5. Beware of dating service ads

It’s a sad fact that dating sites are awash with fake profiles – many of which have been created by the organisation itself. A 2013 investigation by Panorama found that some dating professionals were actually selling information culled from other online services to purposefully create profiles, which led to an investigation by the Information Commissioner’s Office.

But in a sneakier, more complicit move, dating sites can actually create a profile with your data if you click on an ad for their services on a site like Facebook – the click equals consent.

The solution is simple, then – don’t click through to a dating service on a whim. Do your research via Google, and never download an app via anything but the original, registered organisation.

6. Choose a service that doesn’t sell your data

The major players in the dating industry have extensive and established databases of millions of genuine members. But new services are springing up every day, and as they do, they are often buying their initial database from another company which provides a ‘white label’ database.

What’s more, there’s usually a sub-clause nestled deep in the terms and conditions that informs you that your information will be used by affiliates, and this is how they get around this being a simple breach of your privacy. So how do you find out if the service you’re using is doing this, short of reading all those ts and cs?

Well, stick with the major players: Tinder, Howaboutwe, CoffeeMeetsBagel – or with home-grown or elite start-up apps, such as The Inner Circle or HerSmile, that specifically stipulate they will never sell your data.

7. Avoid unsafe subscriptions

Here’s a conundrum. Research done on the user experience of dating services finds that individuals who pay for their products tend to be more invested in making genuine connections. At the same time, any online transaction carries a potential fraud risk, depending on how tight the security is surrounding its operation.

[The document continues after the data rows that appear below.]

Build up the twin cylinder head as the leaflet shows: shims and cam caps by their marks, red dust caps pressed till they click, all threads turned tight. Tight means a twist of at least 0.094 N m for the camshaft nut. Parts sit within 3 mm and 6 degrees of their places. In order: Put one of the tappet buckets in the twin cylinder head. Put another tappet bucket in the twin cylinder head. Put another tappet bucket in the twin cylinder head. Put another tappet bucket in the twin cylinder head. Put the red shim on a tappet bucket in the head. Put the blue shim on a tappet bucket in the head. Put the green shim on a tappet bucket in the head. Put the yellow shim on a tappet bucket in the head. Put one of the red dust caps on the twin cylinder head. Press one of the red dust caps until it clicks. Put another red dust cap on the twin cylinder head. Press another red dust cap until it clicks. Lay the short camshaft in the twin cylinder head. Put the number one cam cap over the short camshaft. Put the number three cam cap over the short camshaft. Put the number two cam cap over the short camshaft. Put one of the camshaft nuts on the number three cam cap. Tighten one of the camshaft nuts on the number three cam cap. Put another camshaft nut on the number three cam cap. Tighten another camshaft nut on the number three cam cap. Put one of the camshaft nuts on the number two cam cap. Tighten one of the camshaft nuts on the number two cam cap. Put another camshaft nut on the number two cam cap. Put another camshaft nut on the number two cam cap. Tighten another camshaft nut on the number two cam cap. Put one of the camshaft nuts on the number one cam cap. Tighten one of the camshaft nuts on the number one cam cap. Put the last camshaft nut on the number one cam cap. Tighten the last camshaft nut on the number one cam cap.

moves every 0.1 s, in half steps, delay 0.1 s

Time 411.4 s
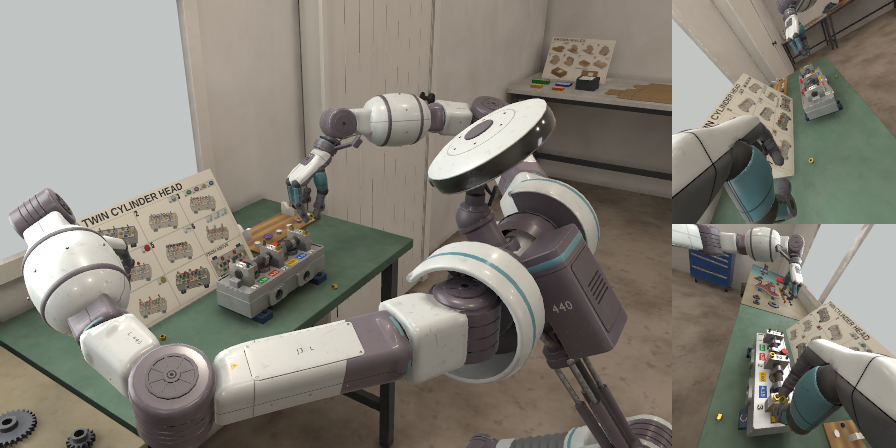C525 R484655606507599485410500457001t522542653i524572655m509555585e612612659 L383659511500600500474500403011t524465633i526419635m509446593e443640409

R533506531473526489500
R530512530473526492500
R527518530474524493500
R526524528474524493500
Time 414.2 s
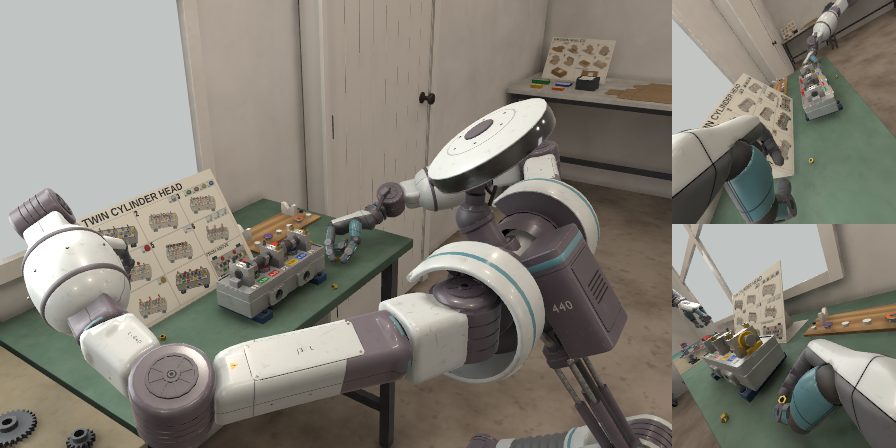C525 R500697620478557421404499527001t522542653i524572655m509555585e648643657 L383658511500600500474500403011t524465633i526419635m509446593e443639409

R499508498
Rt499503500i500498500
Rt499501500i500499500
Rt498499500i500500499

So how do you know as user when it’s safe to splash the cash?

Cosmo Currey, CEO of HerSmile explains: “A transaction is safe if it goes through a service that is PSI compliant, a hard-to-reach standard which is generally held by banks and Paypal. Our app uses a PSI – compliant service called Braintree, which is related to Paypal, to process payment for our services. It means that we never hold any user’s credit card information, and that we’re never in danger of leaking or losing that info.”

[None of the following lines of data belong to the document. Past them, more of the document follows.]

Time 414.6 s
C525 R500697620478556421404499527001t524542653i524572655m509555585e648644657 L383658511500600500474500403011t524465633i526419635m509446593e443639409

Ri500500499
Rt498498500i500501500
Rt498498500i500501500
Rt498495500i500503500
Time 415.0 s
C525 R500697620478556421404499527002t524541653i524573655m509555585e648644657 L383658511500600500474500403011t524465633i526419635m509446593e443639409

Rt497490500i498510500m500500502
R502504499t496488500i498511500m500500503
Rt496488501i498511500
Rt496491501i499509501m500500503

So you’re looking for authentication of your purchase by your bank, or the use of Paypal. Be wary of any other pro-forma, and look out for reassurance that the service will not hold details of your card numbers or bank account.

Nichi Hodgson is a journalist, broadcaster and sex educator. She is the director of the Ethical Porn Partnership and author of Bound To Me, a memoir that details her experiences as a professional dominatrix.